Inclusion is not a mere meme or word. It is also not just a noble thing but good business sense too, Ushasri adds emphatically. Women are great decision-makers and offer new insights into consumer markets so tapping their strengths is only going to help organizations immensely.

“It is extremely important for an organization to understand the women inside them. Women are more creative, more innovative and can use resources efficiently as a natural, in-built trait. Look at the top 50 entrepreneurs under 30 age group and some 30 to 40 per cent of that lot is women!”

Shachi could not agree more. “We are urging organizations to look at this as a business agenda and not just as a gender agenda.”

It is good to see that verticals like IT, ITeS and BFSI show a bright understanding of workforce diversity today, and the part of doing business with global corporations is helping these sectors widen their horizons about some conventional perceptions. “The RFP (Request For Proposal) exercise itself is rigorous on global practices when these companies approach clients and that’s where a more inclusive and encouraging diversity set-up falls in naturally. Yet, Heavy Industries or Manufacturing would be a far cry for some time, and would continue to have male-dominion with a slow pace of change, even if women are willing to participate at higher levels and roles.”

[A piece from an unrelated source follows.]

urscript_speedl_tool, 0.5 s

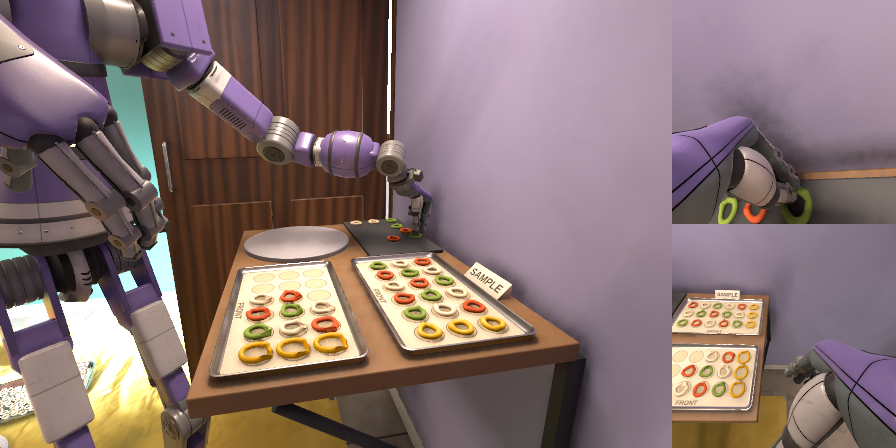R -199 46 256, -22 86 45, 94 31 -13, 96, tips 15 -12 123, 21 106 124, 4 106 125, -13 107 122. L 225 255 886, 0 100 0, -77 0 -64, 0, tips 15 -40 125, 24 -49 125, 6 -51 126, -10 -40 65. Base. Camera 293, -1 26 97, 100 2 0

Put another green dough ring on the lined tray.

In the Pew Research survey some voices affirmed that the electorate and corporate America are just not ready to put more women in top leadership positions. Some 53 per cent believe men will continue to hold more top executive positions in business in the future; and 44 per cent feel it is only a matter of time before as many women are in top executive positions as men.

Yet, 73 per cent Americans expect to see a female president in their lifetime! Think that over.